Una volta entrati il discorso cambia.
Rimanere attaccati alle geometrie eterne é restare attaccati al dito che indica la luna.
Mi viene in mente la relazione tra i discorsi di Osho e il lavoro nella Scuola..
Dal di fuori sembrava il regno del bengodi..ma una volta catturati..cominciava il lavoro duro per purificare le seghe mentali che erano servite a invogliarci nella ricerca...
Dodici ore di lavoro al giorno tanto per cominciare..:D
e questo era il paradiso degli hippy..
Ma Osho aveva sempre detto di usare la Scuola..non di venirne usati..e lavorare tutto il giorno era un'ottima terapia per comprendere il significato del termine esoterismo..:D
E' sconvolgente di come qualche frase di Osho faccia perdere di vista all'esterno tutto il lavoro che si faceva nelle comuni....e soprattutto che il lavoro interiore non era cosa da deboli di corpo..

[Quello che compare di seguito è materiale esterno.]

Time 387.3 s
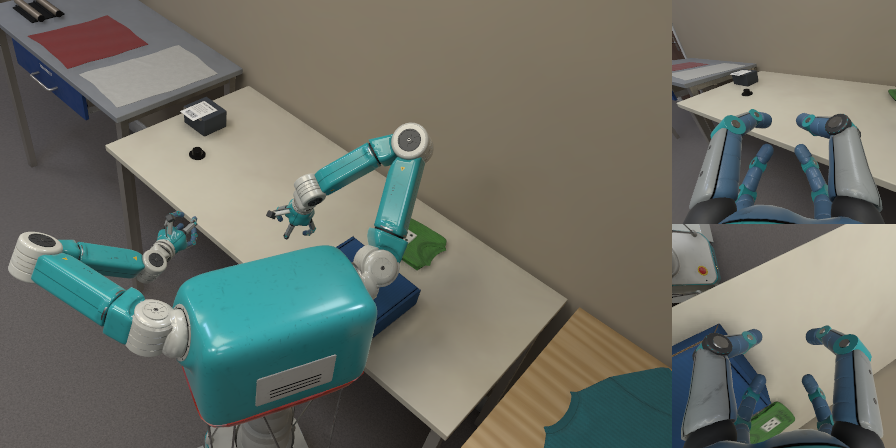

Ma anche la fase del lavoro manuale finisce..e rimane quella forza a vincere le pesantezze..almeno ci è data una possibilità..
Il problema è sempre il solito..la Via per purificarci..e il verme che ci avvicina all'amo del capirlo..può essere più o meno variopinto..ma è sempre doloroso..è doloroso gettare anche un ferrovecchio..figuriamoci le nostre illusioni sull'andare in Paradiso in cazzozza..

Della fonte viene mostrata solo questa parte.